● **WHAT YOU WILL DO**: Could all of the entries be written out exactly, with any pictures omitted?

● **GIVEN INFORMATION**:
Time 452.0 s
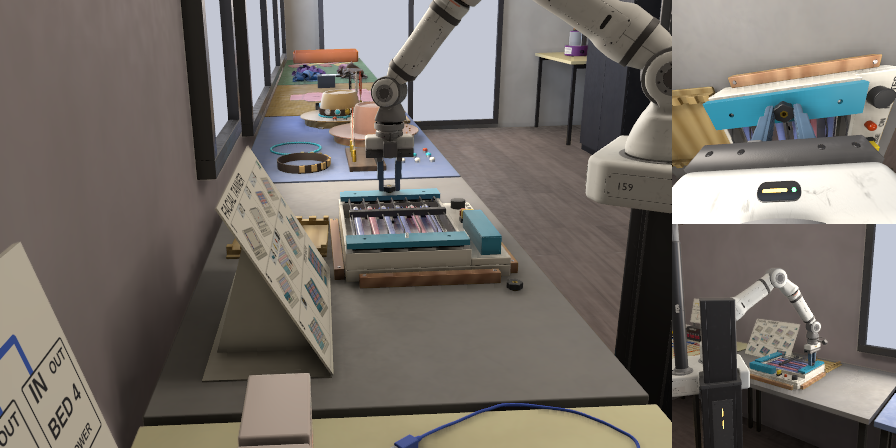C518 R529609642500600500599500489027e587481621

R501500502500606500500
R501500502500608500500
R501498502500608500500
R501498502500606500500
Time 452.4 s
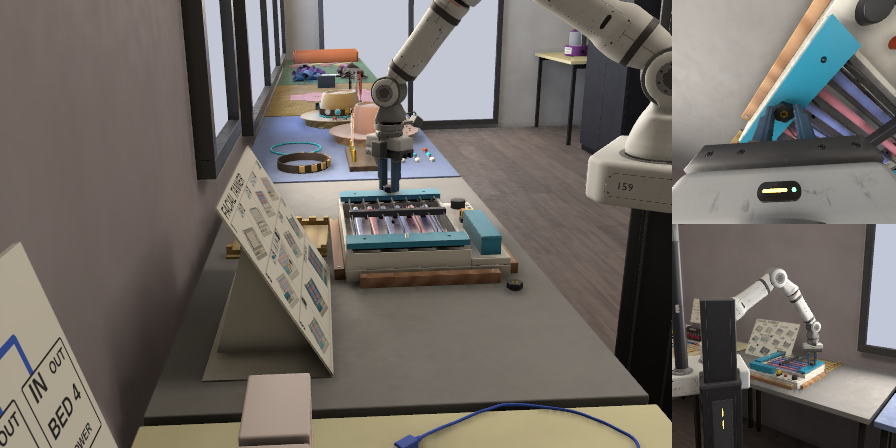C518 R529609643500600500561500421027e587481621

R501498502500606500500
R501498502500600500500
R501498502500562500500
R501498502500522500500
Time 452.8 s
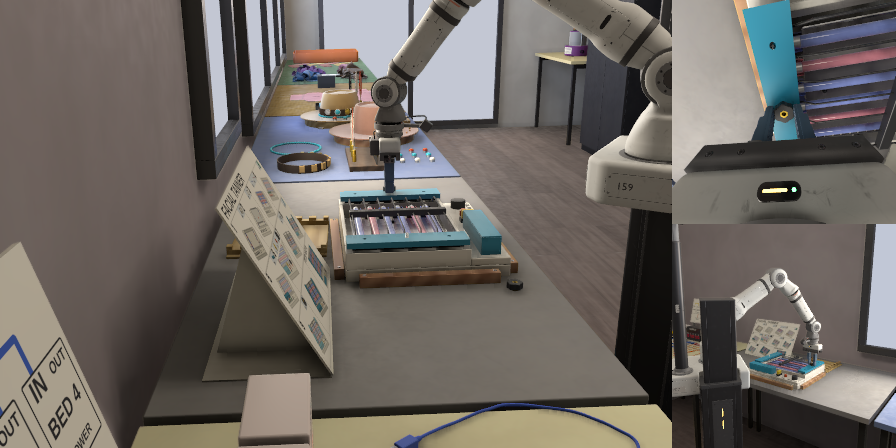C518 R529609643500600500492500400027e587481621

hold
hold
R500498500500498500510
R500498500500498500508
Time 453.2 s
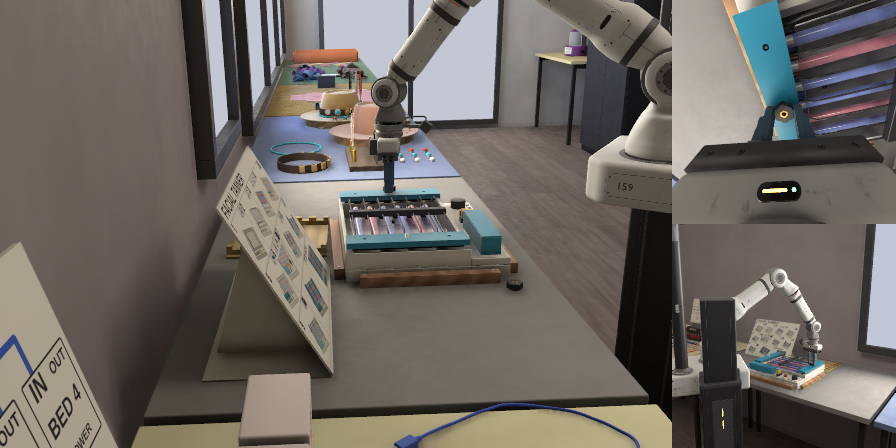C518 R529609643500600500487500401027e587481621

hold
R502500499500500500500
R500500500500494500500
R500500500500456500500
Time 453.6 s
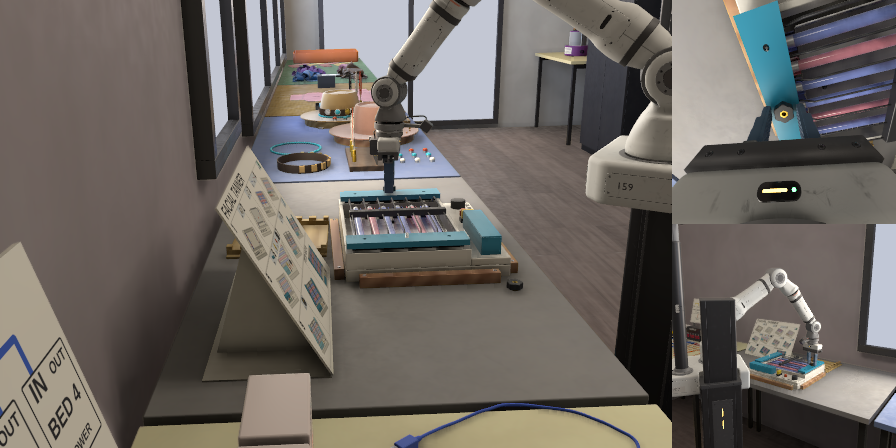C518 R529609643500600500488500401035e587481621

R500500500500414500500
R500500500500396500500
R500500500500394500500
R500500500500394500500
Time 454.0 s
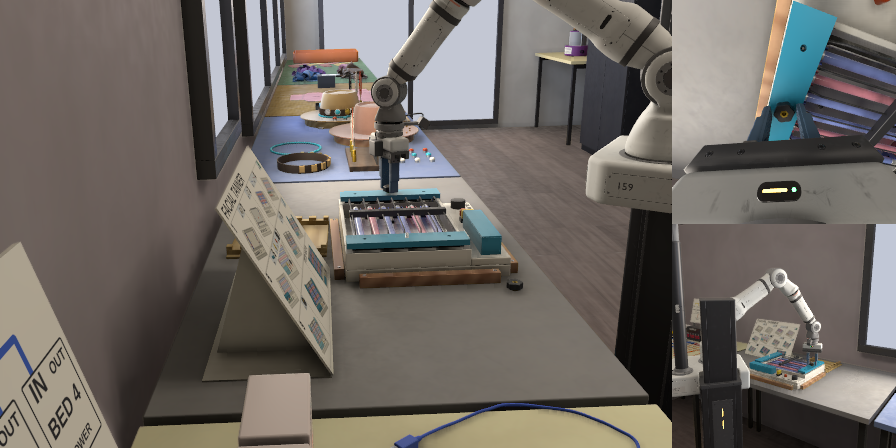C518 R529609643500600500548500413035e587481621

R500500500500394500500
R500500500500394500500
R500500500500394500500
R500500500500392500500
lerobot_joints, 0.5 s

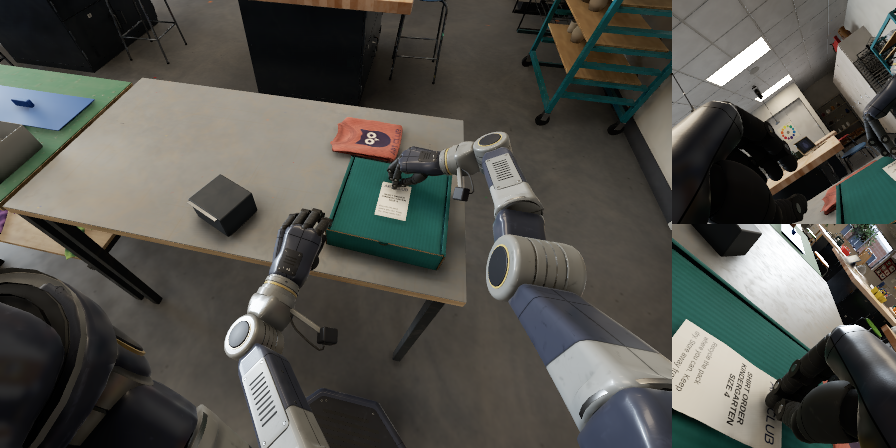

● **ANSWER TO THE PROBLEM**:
Time 452.0 s
C518 R529609642500600500599500489027e587481621

R501500502500606500500
R501500502500608500500
R501498502500608500500
R501498502500606500500
Time 452.4 s
C518 R529609643500600500561500421027e587481621

R501498502500606500500
R501498502500600500500
R501498502500562500500
R501498502500522500500
Time 452.8 s
C518 R529609643500600500492500400027e587481621

hold
hold
R500498500500498500510
R500498500500498500508
Time 453.2 s
C518 R529609643500600500487500401027e587481621

hold
R502500499500500500500
R500500500500494500500
R500500500500456500500
Time 453.6 s
C518 R529609643500600500488500401035e587481621

R500500500500414500500
R500500500500396500500
R500500500500394500500
R500500500500394500500
Time 454.0 s
C518 R529609643500600500548500413035e587481621

R500500500500394500500
R500500500500394500500
R500500500500394500500
R500500500500392500500
lerobot_joints, 0.5 s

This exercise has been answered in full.